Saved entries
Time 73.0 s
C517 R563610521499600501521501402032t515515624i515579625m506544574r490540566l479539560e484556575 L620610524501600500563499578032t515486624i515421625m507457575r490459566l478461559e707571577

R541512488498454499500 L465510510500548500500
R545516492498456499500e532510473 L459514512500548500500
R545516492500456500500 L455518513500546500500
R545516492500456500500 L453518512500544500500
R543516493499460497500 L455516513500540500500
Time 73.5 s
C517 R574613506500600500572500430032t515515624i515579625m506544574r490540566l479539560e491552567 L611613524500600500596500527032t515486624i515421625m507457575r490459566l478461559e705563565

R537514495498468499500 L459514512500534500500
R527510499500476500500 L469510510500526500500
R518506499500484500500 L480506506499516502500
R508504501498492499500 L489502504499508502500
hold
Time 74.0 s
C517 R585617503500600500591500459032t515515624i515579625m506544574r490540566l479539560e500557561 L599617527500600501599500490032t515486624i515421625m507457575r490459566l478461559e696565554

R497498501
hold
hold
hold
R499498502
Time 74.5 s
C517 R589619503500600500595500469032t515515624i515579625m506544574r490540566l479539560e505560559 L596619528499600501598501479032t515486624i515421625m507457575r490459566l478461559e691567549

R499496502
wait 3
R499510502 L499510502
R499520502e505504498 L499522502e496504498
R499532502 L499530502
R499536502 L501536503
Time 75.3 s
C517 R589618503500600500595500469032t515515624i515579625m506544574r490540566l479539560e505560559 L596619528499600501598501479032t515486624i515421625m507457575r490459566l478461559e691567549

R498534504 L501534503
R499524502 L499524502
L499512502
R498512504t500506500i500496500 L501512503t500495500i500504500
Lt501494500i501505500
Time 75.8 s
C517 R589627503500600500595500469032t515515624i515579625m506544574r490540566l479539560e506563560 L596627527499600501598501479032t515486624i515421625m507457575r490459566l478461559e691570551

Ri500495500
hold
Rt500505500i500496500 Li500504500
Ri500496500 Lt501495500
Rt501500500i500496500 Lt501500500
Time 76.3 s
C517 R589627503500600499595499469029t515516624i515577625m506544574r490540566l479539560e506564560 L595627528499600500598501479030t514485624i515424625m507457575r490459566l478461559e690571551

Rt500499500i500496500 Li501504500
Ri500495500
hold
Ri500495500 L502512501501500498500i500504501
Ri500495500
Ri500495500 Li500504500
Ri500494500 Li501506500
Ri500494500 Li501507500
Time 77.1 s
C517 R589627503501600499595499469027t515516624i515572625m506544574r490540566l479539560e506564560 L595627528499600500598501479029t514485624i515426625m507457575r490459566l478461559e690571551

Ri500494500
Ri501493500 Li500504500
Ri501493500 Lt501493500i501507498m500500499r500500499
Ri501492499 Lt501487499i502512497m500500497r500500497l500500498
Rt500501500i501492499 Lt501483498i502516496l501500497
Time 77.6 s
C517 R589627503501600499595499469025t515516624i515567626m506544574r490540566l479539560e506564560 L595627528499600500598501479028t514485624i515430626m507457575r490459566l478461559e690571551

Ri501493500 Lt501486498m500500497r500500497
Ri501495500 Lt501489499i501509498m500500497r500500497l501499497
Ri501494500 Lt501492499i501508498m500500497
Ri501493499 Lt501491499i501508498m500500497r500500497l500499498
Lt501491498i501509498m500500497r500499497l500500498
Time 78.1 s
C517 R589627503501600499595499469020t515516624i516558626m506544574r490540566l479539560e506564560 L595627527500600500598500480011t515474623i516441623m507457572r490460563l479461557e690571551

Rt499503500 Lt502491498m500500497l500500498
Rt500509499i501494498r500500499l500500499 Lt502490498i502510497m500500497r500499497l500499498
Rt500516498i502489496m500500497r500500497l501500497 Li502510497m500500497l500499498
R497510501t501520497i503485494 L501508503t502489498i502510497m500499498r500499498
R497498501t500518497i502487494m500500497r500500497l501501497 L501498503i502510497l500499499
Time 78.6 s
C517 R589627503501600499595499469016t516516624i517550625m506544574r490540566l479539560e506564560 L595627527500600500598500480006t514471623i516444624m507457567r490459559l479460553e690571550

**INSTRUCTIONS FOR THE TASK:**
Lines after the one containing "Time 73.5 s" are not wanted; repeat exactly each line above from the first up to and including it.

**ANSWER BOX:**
Time 73.0 s
C517 R563610521499600501521501402032t515515624i515579625m506544574r490540566l479539560e484556575 L620610524501600500563499578032t515486624i515421625m507457575r490459566l478461559e707571577

R541512488498454499500 L465510510500548500500
R545516492498456499500e532510473 L459514512500548500500
R545516492500456500500 L455518513500546500500
R545516492500456500500 L453518512500544500500
R543516493499460497500 L455516513500540500500
Time 73.5 s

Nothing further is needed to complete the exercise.